Матрена Распутина описывала, как Лохтина все-таки соблазнила Распутина: «Как-то раз она сказала отцу, чуть не плача, что ее муж болен. Она прекрасно знала, что отец не оставит без внимания человека, которому был обязан.
Отец пришел к Лохтиным в назначенное время. Его встретила Ольга Владимировна, одетая в прозрачный пеньюар. Она ввела его в маленькую гостиную, и не успел он спросить о здоровье мужа, как она сбросила свое единственное одеяние и обняла его. Захваченный врасплох неожиданным нападением Ольги Владимировны, отец сдался, так как его стойкость была подорвана многомесячным воздержанием. (И снова: «Ах, враг хитрый…»)
Настал час Ольги Владимировны. В ее хорошенькой, но не твердой умом головке все перепуталось.
Она стала напрашиваться на приемы в видные дома и рассказывать обо всем происшедшем, добавляя от раза к разу немыслимые детали. В конце концов она договорилась до того, что отец есть Господь Бог, а она сама – воплощение Пресвятой Девы.
Отец казнил себя за минутную слабость, но сделанного не воротишь.

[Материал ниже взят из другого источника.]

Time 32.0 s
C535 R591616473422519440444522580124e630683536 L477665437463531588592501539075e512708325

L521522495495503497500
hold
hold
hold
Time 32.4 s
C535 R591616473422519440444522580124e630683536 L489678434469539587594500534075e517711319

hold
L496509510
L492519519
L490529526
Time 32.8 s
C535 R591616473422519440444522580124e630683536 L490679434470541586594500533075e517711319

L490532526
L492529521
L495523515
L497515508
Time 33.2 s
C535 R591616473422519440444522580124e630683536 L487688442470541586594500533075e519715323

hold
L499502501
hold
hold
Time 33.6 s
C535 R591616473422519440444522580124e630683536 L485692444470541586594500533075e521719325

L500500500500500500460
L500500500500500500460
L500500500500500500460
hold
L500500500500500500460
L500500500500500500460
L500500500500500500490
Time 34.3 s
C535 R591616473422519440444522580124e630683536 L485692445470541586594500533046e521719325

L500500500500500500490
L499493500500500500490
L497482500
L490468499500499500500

Вошедшая во вкус и находящая живую поддержку в салонах «бриджистов», Ольга Владимировна хотела продолжения. Отец же запретил принимать ее в нашем доме.

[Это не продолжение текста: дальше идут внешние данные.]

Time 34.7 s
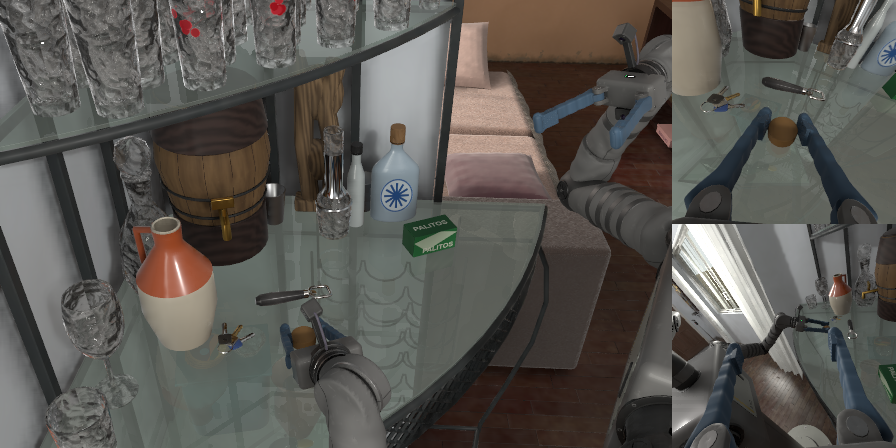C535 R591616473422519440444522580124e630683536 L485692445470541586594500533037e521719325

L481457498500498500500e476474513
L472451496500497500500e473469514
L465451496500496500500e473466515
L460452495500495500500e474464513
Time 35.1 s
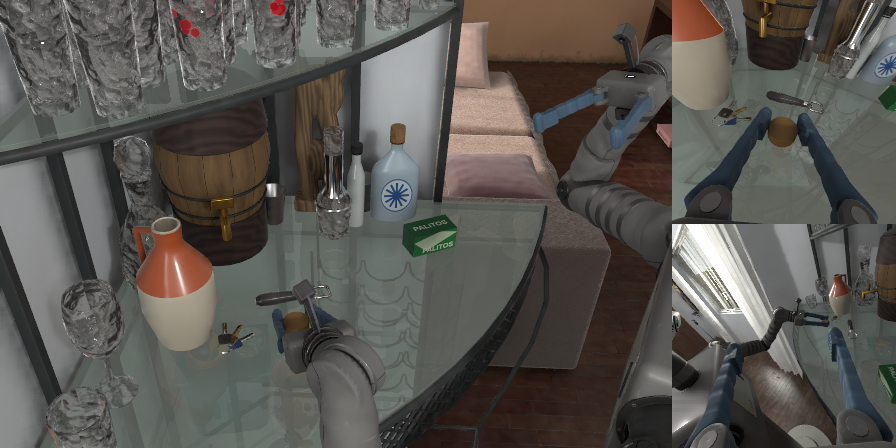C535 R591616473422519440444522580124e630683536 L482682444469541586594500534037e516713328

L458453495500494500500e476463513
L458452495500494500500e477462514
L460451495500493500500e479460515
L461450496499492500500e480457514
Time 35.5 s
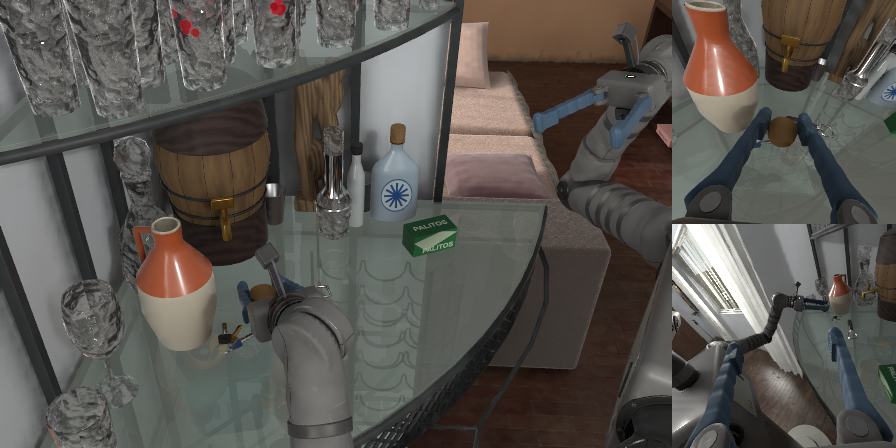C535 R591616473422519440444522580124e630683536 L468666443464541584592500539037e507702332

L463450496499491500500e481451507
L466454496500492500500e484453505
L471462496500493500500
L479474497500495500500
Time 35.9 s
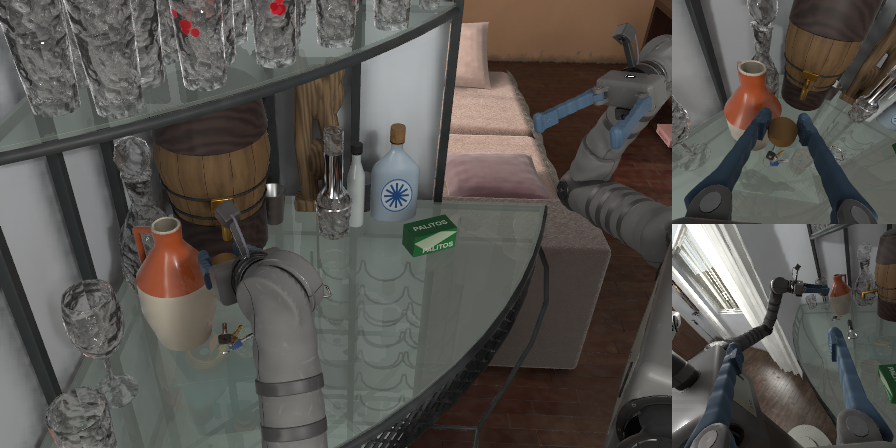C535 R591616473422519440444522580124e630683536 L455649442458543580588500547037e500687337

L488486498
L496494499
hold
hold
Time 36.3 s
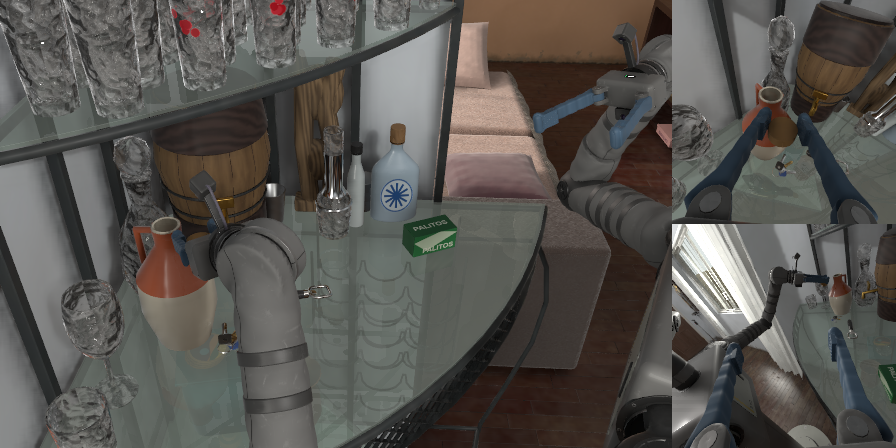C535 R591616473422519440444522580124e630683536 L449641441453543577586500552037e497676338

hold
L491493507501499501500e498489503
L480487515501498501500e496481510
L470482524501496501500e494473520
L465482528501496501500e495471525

Тогда Ольга Владимировна приняла на себя новую роль – соблазненной и покинутой. В этой ипостаси ее поощряли еще больше, чем прежде.
Над Ольгой Владимировной потешались уже в открытую. Вскоре перед ней закрылись все двери. Кто-то надоумил ее просить защиты у Иллиодора. Если бы она могла предвидеть, чем обернется этот шаг!
«Скромник» Иллиодор уже давно посматривал на Ольгу Владимировну совершенно недвусмысленно, и теперь ему представилась возможность «вкусить сладких плодов».
Ольга Владимировна бросилась к ногам Иллиодора в поисках покровительства и защиты (сам Иллиодор в мемуарах ни о чем подобном, естественно, не пишет. – А.В.).
Вынуждена признать – отец сам дал козыри в руки своему непримиримому врагу. Как же – Распутин называл его, Иллиодора, лицемером! Ну, и кто же теперь лицемер?
Иллиодор не подумал о том, что не отец, а он сам желал Ольгу Владимировну. И что свидание, ставшее ловушкой для отца, было хитро подстроено.
Распаленный страстью Иллиодор накинулся на Ольгу Владимировну и попытался силой овладеть ею. Защищаясь, она закричала. В келью постучали. Медлить и не открывать дверь было невозможно. Иллиодор оттолкнул Ольгу Владимировну, чье платье находилось в беспорядке. Она упала на руки вошедшим монахам.
Иллиодор, весьма склонный к театральщине, правдоподобно разыграл оскорбленную невинность – Ольга Владимировна-де пыталась его соблазнить.
Монахи выволокли испуганную, кричащую женщину во двор, сорвали с нее одежду и избили кнутом.
После этого Ольга Владимировна попала в лечебницу для душевнобольных и оправиться от происшедшего уже не смогла».
Сколь же сильным было влияние Распутина на политическую жизнь России? М. А. Таубе, товарищ министра народного просвещения в 1911–1915 годах, в мемуарах приводит следующий характерный эпизод. Однажды в министерство явился человек с письмом от Распутина и просьбой назначить его инспектором народных училищ в его родную губернию. Министр Л.А. Кассо просто приказал спустить просителя с лестницы. Это доказывает, что далеко не во всех министерствах и ведомствах распутинские записки оказывали магическое воздействие. Собственно, влияние «старца» по большому счету простиралось только на МВД и Святейший Синод и в какой-то мере – на министерство юстиции. МВД в любой момент могло его арестовать, что понимал и сам Распутин, а от министерства юстиции зависела возможность привлечения его к суду. Кроме того, именно от МВД зависело сохранение порядка в империи и борьба с надвигающейся революцией.